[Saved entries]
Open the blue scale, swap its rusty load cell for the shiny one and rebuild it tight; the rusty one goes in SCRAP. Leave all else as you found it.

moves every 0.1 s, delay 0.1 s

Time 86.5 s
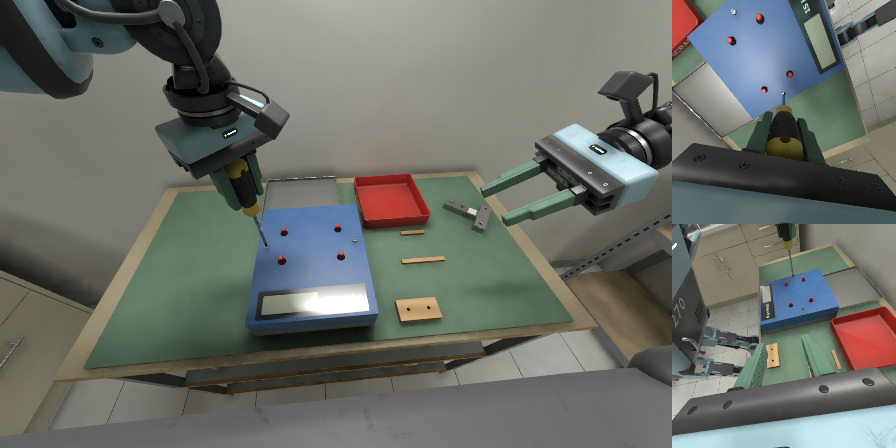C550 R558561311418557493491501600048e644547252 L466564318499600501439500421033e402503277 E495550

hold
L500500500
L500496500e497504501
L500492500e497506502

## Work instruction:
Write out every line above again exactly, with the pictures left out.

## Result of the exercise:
Open the blue scale, swap its rusty load cell for the shiny one and rebuild it tight; the rusty one goes in SCRAP. Leave all else as you found it.

moves every 0.1 s, delay 0.1 s

Time 86.5 s
C550 R558561311418557493491501600048e644547252 L466564318499600501439500421033e402503277 E495550

hold
L500500500
L500496500e497504501
L500492500e497506502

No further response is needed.